Save the Snot Otter

Article Published: Dec. 29, 2011 | Modified: Dec. 29, 2011
Save the Snot Otter

Since hellbenders thrive in clear, cool water, they’re a natural indicator of a waterway’s health.

Photo by Frank Ruggiero

Friends of the High Country State Parks, a nonprofit organization dedicated to the promotion and preservation of N.C. State Parks and Natural Areas in the High Country, is assisting efforts to protect the eastern hellbender, also known as the “snot otter” due to its slimy texture, in the New River.

The organization recently presented a Christmas gift of research equipment to New River State Park for use in its research work on the hellbender.

The hellbender is a large salamander that lives in the New River. It is listed as a species of “special concern” in North Carolina, needing clean, clear, and cold water to survive.

In that respect, hellbenders’ presence in a river is a reliable indicator of river health, as the health of the river is in direct correlation with the health of the hellbender population.

Problems affecting the health of this unique resident of the New River include soil erosion, warming water temperatures, deaths caused by misinformed anglers and possibly endocrine disrupters (a type of pollution).

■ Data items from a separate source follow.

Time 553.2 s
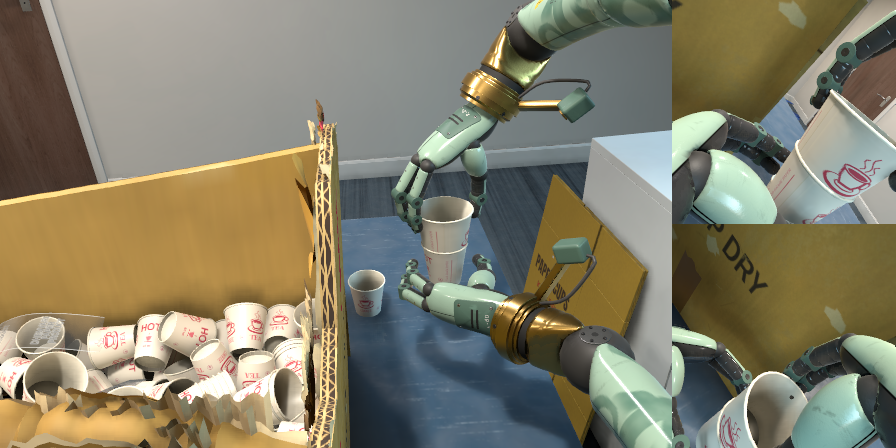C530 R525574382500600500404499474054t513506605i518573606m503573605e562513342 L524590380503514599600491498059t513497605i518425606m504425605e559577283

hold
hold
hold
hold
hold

Soil erosion, finding its way to the river, smothers hellbender eggs and makes it difficult for young hellbenders to breathe.

Warm waters, caused by fewer overhanging shade trees, support less dissolved oxygen.

Some fishermen, unaware that snot otters are both harmless to humans and fish populations, kill the harmless animal.

Then, there are the ever-present endocrine disrupters – toxins believed to be responsible for some problems facing hellbenders and other amphibians, such as frogs and toads.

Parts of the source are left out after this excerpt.